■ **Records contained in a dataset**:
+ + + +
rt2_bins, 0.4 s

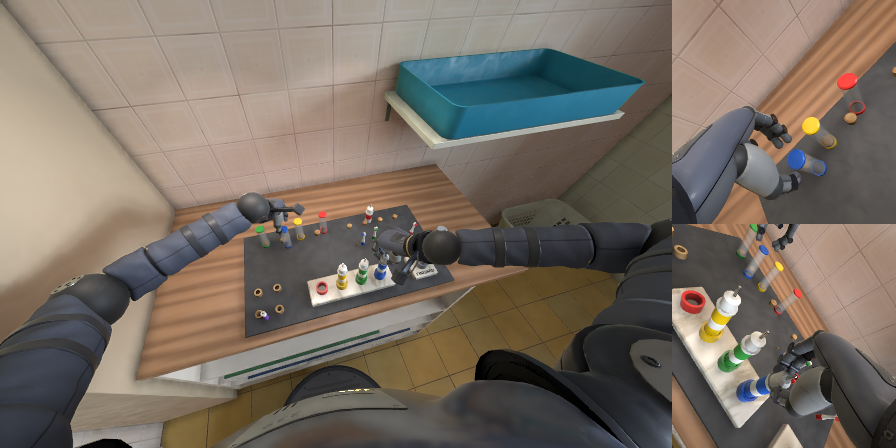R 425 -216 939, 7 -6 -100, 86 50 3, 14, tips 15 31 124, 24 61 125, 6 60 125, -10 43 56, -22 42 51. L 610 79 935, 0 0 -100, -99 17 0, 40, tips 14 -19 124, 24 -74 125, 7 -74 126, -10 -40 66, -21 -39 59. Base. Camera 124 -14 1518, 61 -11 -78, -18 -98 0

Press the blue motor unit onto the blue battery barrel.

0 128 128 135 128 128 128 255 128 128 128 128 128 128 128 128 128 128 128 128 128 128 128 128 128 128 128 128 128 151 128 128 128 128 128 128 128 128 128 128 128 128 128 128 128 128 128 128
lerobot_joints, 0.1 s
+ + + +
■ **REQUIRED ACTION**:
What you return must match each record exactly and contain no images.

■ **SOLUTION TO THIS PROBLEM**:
rt2_bins, 0.4 s

R 425 -216 939, 7 -6 -100, 86 50 3, 14, tips 15 31 124, 24 61 125, 6 60 125, -10 43 56, -22 42 51. L 610 79 935, 0 0 -100, -99 17 0, 40, tips 14 -19 124, 24 -74 125, 7 -74 126, -10 -40 66, -21 -39 59. Base. Camera 124 -14 1518, 61 -11 -78, -18 -98 0

Press the blue motor unit onto the blue battery barrel.

0 128 128 135 128 128 128 255 128 128 128 128 128 128 128 128 128 128 128 128 128 128 128 128 128 128 128 128 128 151 128 128 128 128 128 128 128 128 128 128 128 128 128 128 128 128 128 128
lerobot_joints, 0.1 s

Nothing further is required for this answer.